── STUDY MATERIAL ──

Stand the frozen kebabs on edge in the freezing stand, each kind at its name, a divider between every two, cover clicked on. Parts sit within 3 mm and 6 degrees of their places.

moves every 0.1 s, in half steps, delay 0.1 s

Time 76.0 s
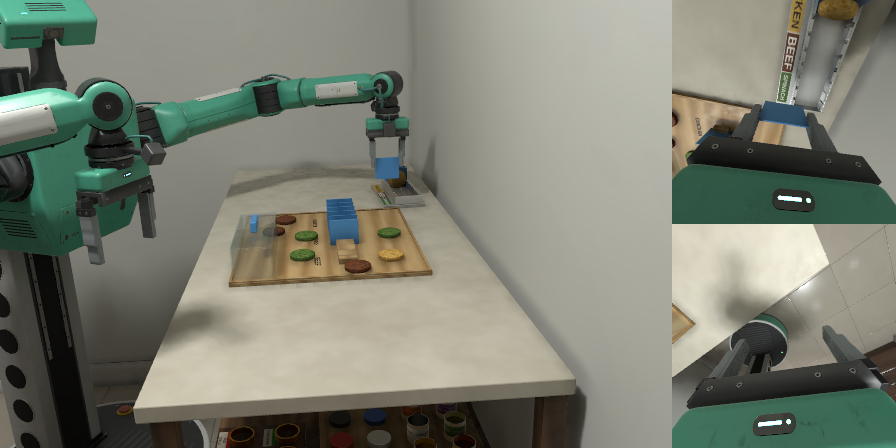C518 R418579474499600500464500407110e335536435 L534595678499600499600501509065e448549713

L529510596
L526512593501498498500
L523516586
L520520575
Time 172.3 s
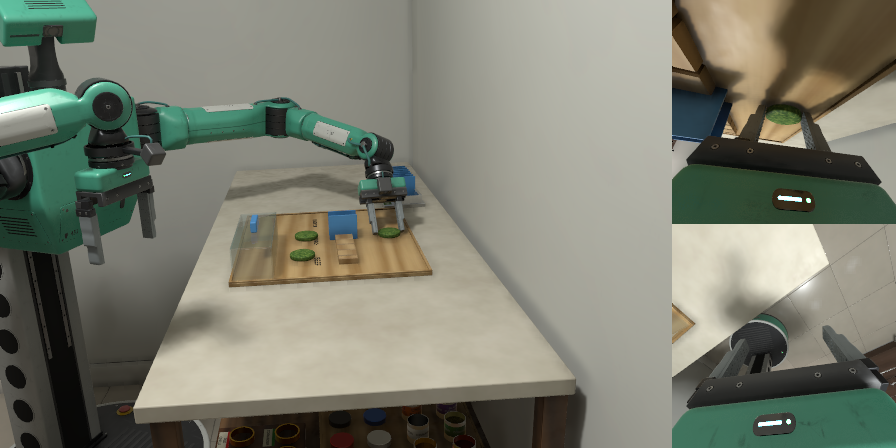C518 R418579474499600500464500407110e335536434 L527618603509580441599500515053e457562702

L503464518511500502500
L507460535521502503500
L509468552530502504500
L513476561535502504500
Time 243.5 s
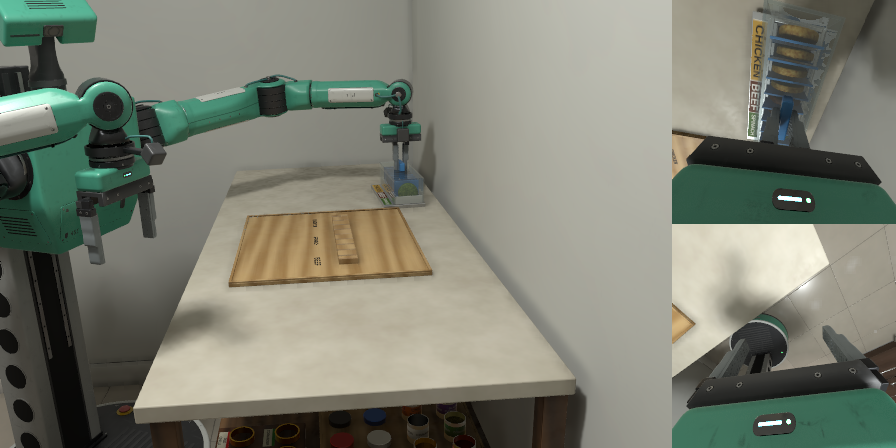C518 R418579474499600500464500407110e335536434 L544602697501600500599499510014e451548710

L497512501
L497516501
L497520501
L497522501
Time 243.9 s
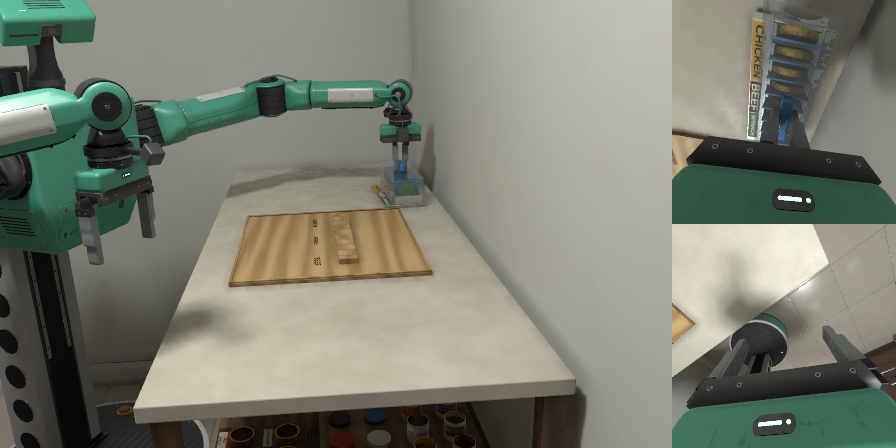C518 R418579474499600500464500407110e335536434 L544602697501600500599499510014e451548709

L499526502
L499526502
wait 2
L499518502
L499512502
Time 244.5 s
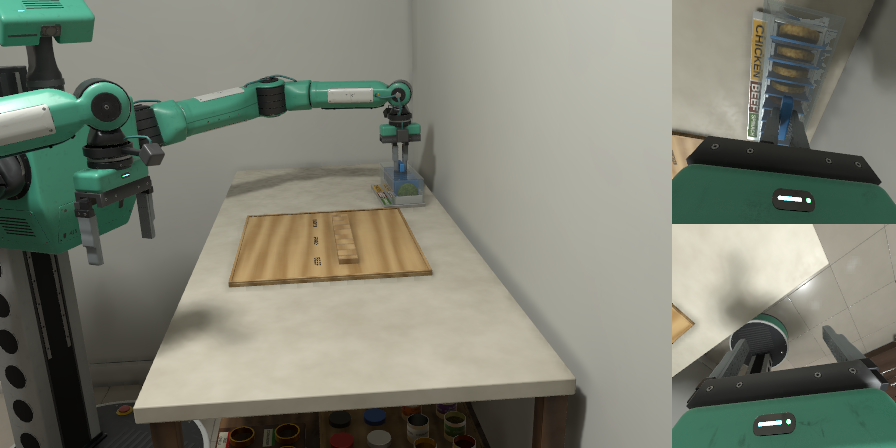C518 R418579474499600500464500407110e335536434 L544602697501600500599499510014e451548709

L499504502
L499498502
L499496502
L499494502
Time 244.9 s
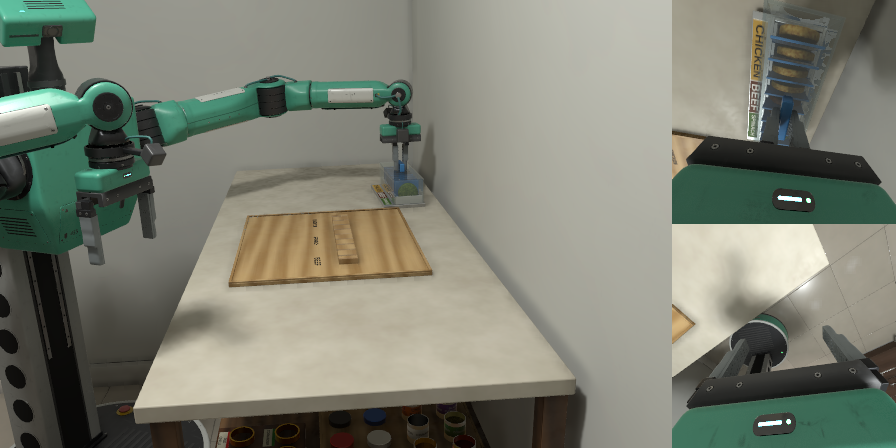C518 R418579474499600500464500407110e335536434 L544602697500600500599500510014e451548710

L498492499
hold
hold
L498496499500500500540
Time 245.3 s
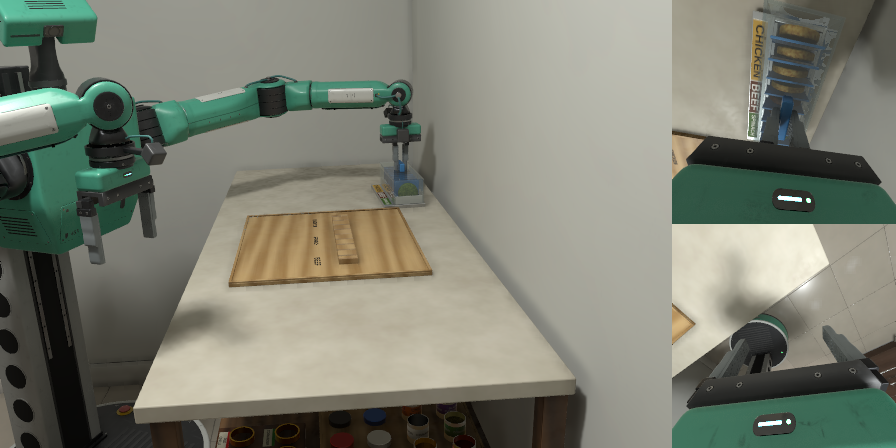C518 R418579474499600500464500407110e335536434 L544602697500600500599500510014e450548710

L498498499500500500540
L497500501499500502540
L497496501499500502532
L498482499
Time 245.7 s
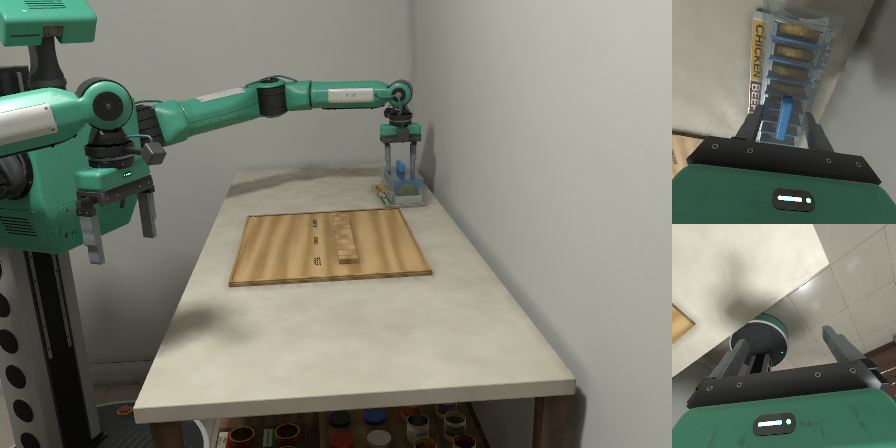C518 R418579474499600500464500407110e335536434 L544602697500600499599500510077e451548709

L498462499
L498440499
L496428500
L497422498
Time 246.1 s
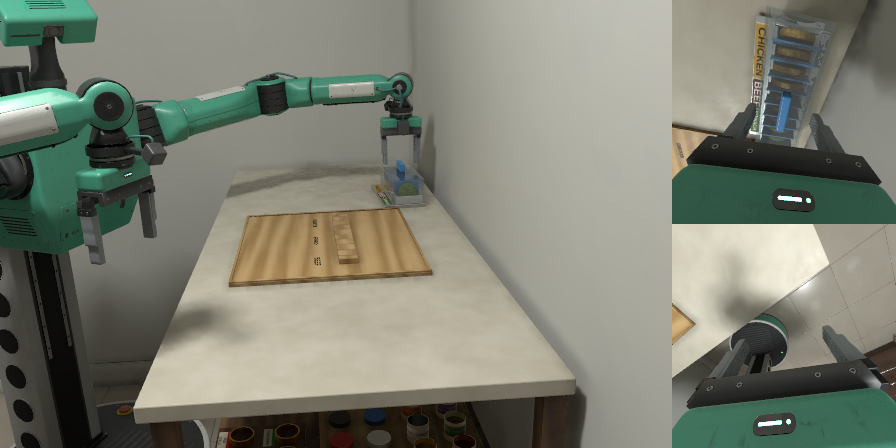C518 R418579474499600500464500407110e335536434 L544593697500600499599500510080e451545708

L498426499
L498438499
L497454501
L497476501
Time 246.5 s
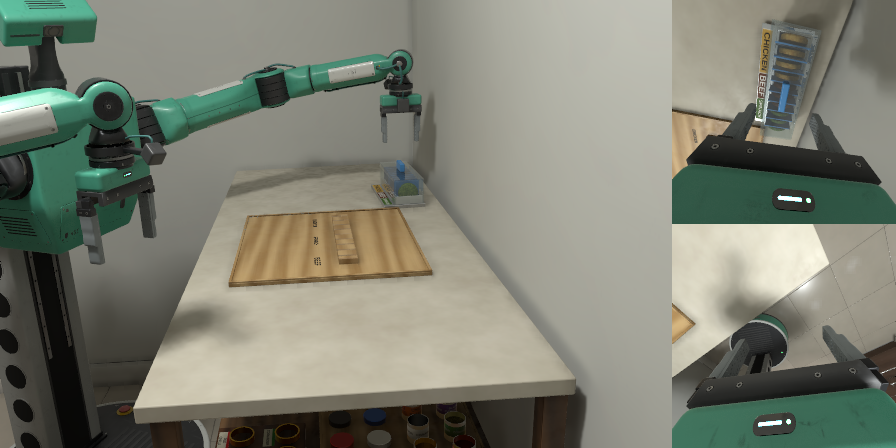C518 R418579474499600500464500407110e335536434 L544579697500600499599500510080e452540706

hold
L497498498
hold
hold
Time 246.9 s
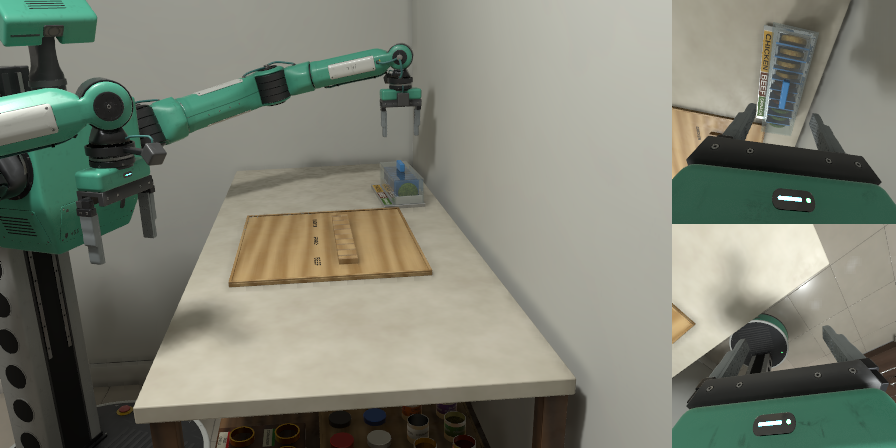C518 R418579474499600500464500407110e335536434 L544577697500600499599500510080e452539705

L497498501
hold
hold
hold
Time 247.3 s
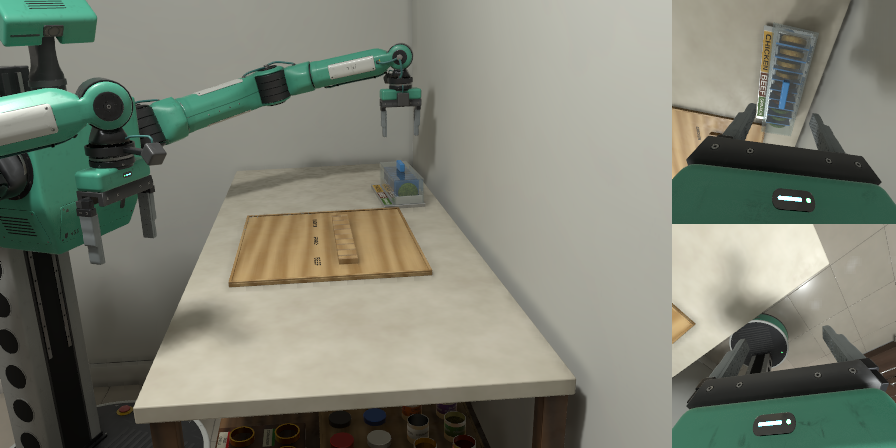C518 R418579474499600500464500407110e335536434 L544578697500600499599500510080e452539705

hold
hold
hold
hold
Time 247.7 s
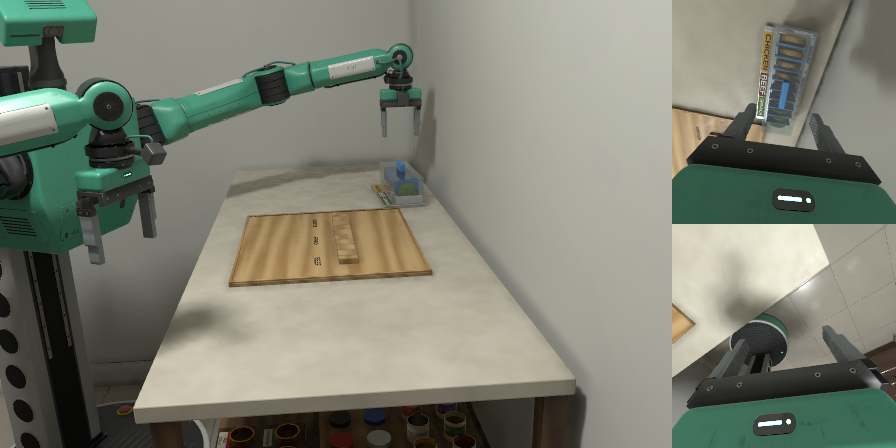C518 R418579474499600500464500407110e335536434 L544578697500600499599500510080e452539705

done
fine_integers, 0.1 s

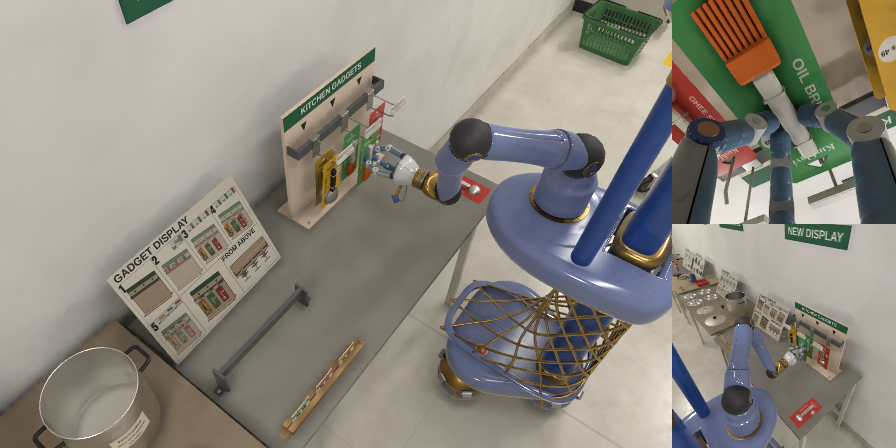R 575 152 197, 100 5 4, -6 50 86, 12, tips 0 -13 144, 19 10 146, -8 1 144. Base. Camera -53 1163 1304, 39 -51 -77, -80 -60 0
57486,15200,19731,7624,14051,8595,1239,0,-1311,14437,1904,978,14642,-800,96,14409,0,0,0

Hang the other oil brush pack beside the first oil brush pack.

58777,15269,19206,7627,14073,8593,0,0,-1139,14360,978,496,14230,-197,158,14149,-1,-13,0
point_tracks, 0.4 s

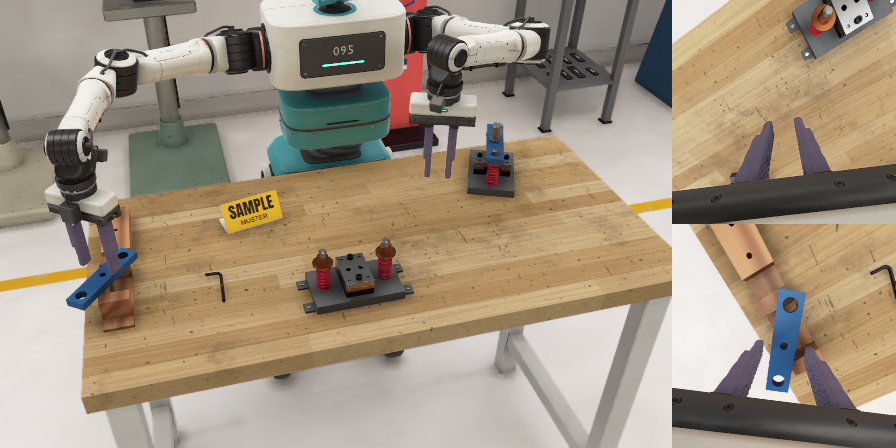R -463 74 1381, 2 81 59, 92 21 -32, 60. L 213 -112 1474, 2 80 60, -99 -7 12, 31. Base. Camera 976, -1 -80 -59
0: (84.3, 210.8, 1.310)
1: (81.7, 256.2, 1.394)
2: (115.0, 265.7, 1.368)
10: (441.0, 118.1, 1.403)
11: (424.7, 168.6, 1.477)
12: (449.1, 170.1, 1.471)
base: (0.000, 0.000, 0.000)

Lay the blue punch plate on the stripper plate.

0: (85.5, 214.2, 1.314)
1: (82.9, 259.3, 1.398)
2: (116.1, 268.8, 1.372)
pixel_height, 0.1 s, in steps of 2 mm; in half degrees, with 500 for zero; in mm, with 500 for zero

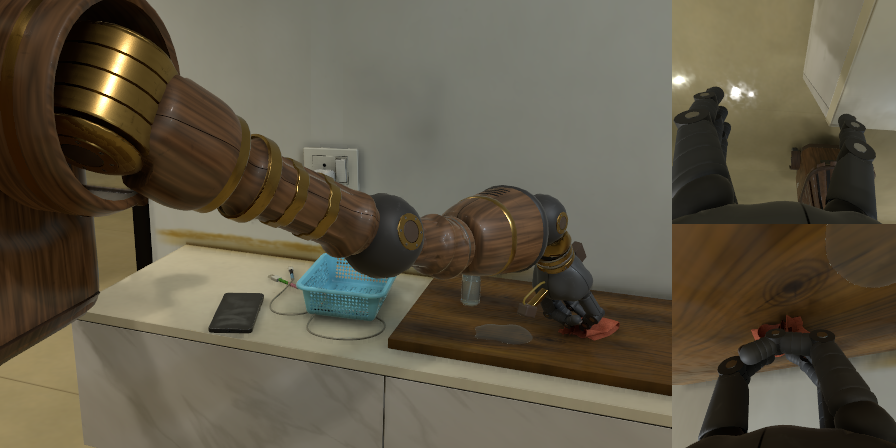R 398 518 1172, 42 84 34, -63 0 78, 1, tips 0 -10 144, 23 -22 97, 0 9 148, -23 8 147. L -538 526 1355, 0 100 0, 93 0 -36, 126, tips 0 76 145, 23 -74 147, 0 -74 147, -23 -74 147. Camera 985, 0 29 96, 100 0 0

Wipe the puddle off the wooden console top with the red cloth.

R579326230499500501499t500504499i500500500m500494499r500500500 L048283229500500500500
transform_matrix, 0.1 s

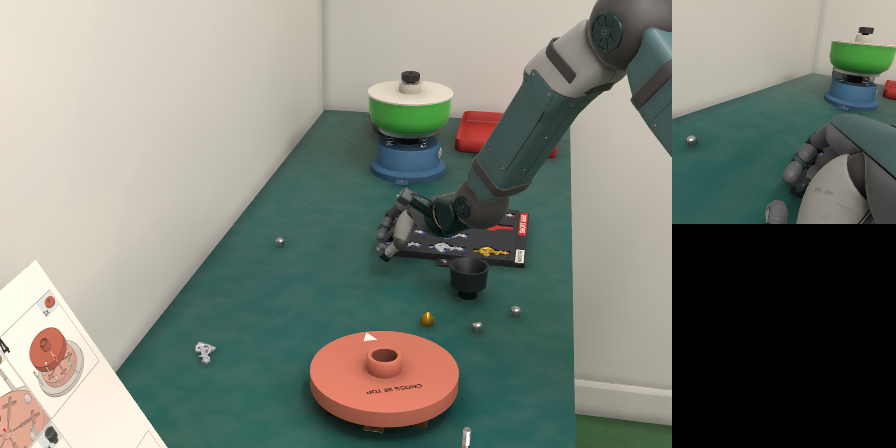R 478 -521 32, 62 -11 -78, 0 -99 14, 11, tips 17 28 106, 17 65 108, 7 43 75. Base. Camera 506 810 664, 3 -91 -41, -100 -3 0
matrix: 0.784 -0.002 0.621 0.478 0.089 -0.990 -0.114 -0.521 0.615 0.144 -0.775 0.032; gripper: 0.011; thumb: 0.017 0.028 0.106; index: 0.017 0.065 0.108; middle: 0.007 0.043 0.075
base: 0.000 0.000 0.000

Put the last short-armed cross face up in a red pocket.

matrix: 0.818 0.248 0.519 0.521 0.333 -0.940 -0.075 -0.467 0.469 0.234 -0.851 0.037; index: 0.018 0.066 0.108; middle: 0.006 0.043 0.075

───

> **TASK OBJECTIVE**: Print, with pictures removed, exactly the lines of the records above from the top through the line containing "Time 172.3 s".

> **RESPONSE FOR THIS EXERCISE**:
Stand the frozen kebabs on edge in the freezing stand, each kind at its name, a divider between every two, cover clicked on. Parts sit within 3 mm and 6 degrees of their places.

moves every 0.1 s, in half steps, delay 0.1 s

Time 76.0 s
C518 R418579474499600500464500407110e335536435 L534595678499600499600501509065e448549713

L529510596
L526512593501498498500
L523516586
L520520575
Time 172.3 s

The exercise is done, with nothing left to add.